La mort, la vie, le mystère , l’anonyma, ou à un être à part.
Ombre, qui es-tu...es-tu vraiment, une âme.
Es-tu protectrice, terrifiant ou à l’être, suprême.
Tu d’accords à merveille, avec tous les adjectifs du dictionnaire...
Ton vocabulaire est si obscur, et qu’à ton apparence, elle est sans trace.
 
 
A l’ombre, de moi-même !
Serais tu, le propre de l’homme ou juste à son autre...
Mais- en aucun sens ou tu ne pourrais être, de sa copie.
Autrement, ou toi et moi, tu serait égale à deux...
Alors qui, es-tu !
Apportes-tu la paix, et à l’ange de la bonne nouvelle...
Ou il délivré de toi, pour des doutes- à la suspicion.
  
 
En aucun cas ou tu ne peux être à considérer,
Qu’à ce clon, a un effet de lumière...
Car la nuit, on te voit.
Ainsi-de pensé que tu aurais une âme !
Serait-il possible, que tu sois représentes à l’âme des morts...
alors qui te gouvernent, à qui- représenterais-tu !
Qu’elle est ta mission ici, parmi nous.
 
  
Au point ou tu nous suis comme notre ombre.
Es-tu là, et à l ‘envoyer des dieux...
Appartiendrais-tu, à ce royaume mystique des songes !
Comme à celui des saints ou à la communauté des anges.
A ce moment, tu représenterais le bien comme le mal.
Es-tu à l’unité de l’ombre, chinoise ou du vent...
Ou à celui- de l’ombre, des grandes profondeurs.
  
  
Alors- dis-moi !
Qu’elle est de cette lumière que tu te sers, à t’afficher...
A celui-ci qui te rend, encore plus noire que le noire.
De cette sensibilité invisible que tu es- à se dégager, à ton passage dans la nuit.

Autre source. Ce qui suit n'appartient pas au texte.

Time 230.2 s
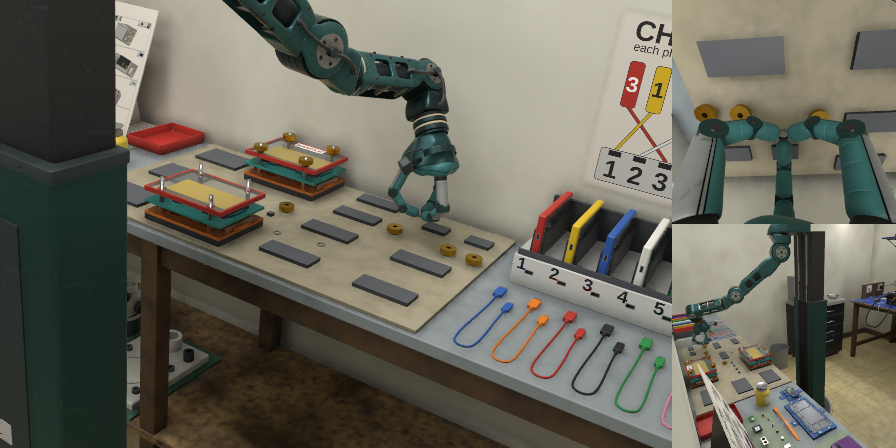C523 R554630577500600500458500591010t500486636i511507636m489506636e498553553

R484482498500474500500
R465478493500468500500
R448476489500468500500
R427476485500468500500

Mais- ou tu ne peux être à considérer- qu’au seul fruit, de notre imagination...
Alors que, quelques fois- tu es à nous effrayer, à de terribles frisons.
  
 
Ne dit ’on pas- bien, souvent !
Que j’ai vu passer une ombre, aussi- qu’il était au pied de mon lit...
Alors, que nous apportes-tu, de t’a présence- si mystérieuse, à nos angoisses.
A celle d’une réflexion, à mes interrogations.
  
 
Ombre ou tu ne m’as pas, éclairé, sous un delire...
mais que tu me dégagereais a de plus  des simulacres d’énigmes, à sur mes interrogations.
Ombre... mais que tu me fais, à de l’ombre ...
À sur ces mystérieux qui t’entourent, et feront de toi- manifestement...
A d’ombres…obscures et néfastes, a ce manifester par tes pertinentes présences.

  
 
 Respectez les droits d'auteur.
A l'ombre. MJG- jolie. memzelle.
Copyright! Date insertion. Le 14 janvier 2011. sur over-blog.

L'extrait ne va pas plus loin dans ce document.